Our Lord tells the parable of the Good Samaritan in response to a lawyer’s question: “what must I do to have eternal life?” Christ replies with a question: what does God command? The lawyer answers “Love God. Love your neighbor.” Our Lord nods in approval. Do this, and you will live. But as lawyers are wont to do, he has another question: “And who is my neighbor?” Jesus answers with the parable of the Good Samaritan, which dramatically shows who is my neighbor, and how to love him. Answer: Everyone is my neighbor, and I love him by meeting his basic needs with my time and money. As Mother Teresa said, “you must touch the poor; you must give until it hurts” (until you feel it). The lawyer got it right: love God and love neighbor. But it is in the doing that we often fail. Twice Our Lord tells the lawyer to “do”: “do this and you will live;” “go and do likewise.”
Loving God first, and then our neighbor for the love of God, is more than just a feeling. Is anyone not moved to compassion by images of a wounded and dying person? The news media, and the entertainment industry (which are hardly distinguishable these days), monetize our compassion. We want to know if people are suffering in Syria, or in Eritrea, or in Odessa, Texas. We want to see the suffering and feel the compassion, because compassion is a naturally good feeling. But do we do anything about it? “Which of the three was neighbor to him?” Jesus asks the Pharisee, who replies, “the one who showed him mercy”—the one who gets dirty, bloody, and sweaty to help a poor man who is dirty, bloody, and sweaty. St. Augustine says that the Samaritan represents Our Lord, and the dying traveler represents Adam. God felt compassion, as we all do, but further, he acted on that compassion. He came down from heaven and bled for us on the cross.
Myron of the stinking rags and beatific smile
Some of you may remember a homeless man who would come to our parish named Myron. He lived in a tent on 12th Avenue, and Jean and Arnold Low brought him breakfast every day for 22 years. That’s compassion! On the morning of October 27th, 2016, they brought Myron’s breakfast, but no sound came from the tent. They went to Mass and came back to find the food untouched, and his stiff body inside the tent. Myron used to attend our Masses covered in filthy dreadlocks and stinking rags. He kept to the back of the church and no one wanted to be near him for very long because of his smell. But Myron beamed the most radiant smile, and people would put up with his odor just to receive that smile. His name in Greek, Myron, means sweet oil, as in “myrrh.” “That’s what my mother named me,” he would say with a smile.
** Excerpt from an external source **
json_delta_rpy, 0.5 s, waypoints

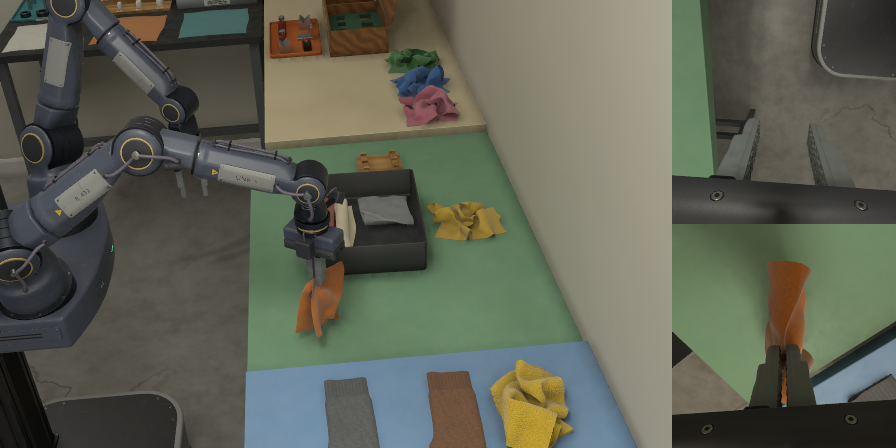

The Hebrew word for Myron is Mashiach, which was translated Christus in Greek. The Messiah Jesus Christ is the Anointed One, bearing the fragrance of healing oil to the world. Our Myron was definitely not sweet smelling, and yet his sweet smile healed us all. 700 people came to his funeral. He was certainly an outcast, one of the city’s many street people, psychologically imbalanced, thrown away and forgotten. Among the many truths contained in the parable of the Good Samaritan is that the poor anoint us. God saves us from self-absorption through his beloved poor, if we take the time to see them, to talk with them, to “touch” them. St. Vincent de Paul said that “those who love the poor in life not be sad in this life and will have nothing to fear in death.”
The poor enrich us
Of course, serving God in the poor is work. The Good Samaritan had to change his travel plans to help the beaten man. He got blood and sweat smeared on him, and perhaps even other bodily execrations, by hauling the helpless broken body of this man onto his own donkey. But there is a kind of blessing, a grace and a joy, that comes only by surrendering to a poor man’s need. God gives us the poor to slow us down, to smell the sweet scent of His presence along the road. We can’t help every broken person, but if we never stop to help another man, we remain the poorest of men.
The poor closest to us, however, are those we live and work with. There is a person in your house, or with whom you work, who annoys you. You avoid him or her, which is in many cases not unreasonable. But there are times when you should not avoid an annoying person. God wants to bless you through that person, but you need to surrender a bit of your time and attention. Smile at annoying people every time, and give them your patient attention from time to time. Mother of Jesus, help us to be patient and attentive to those who need a smile and perhaps a helping hand.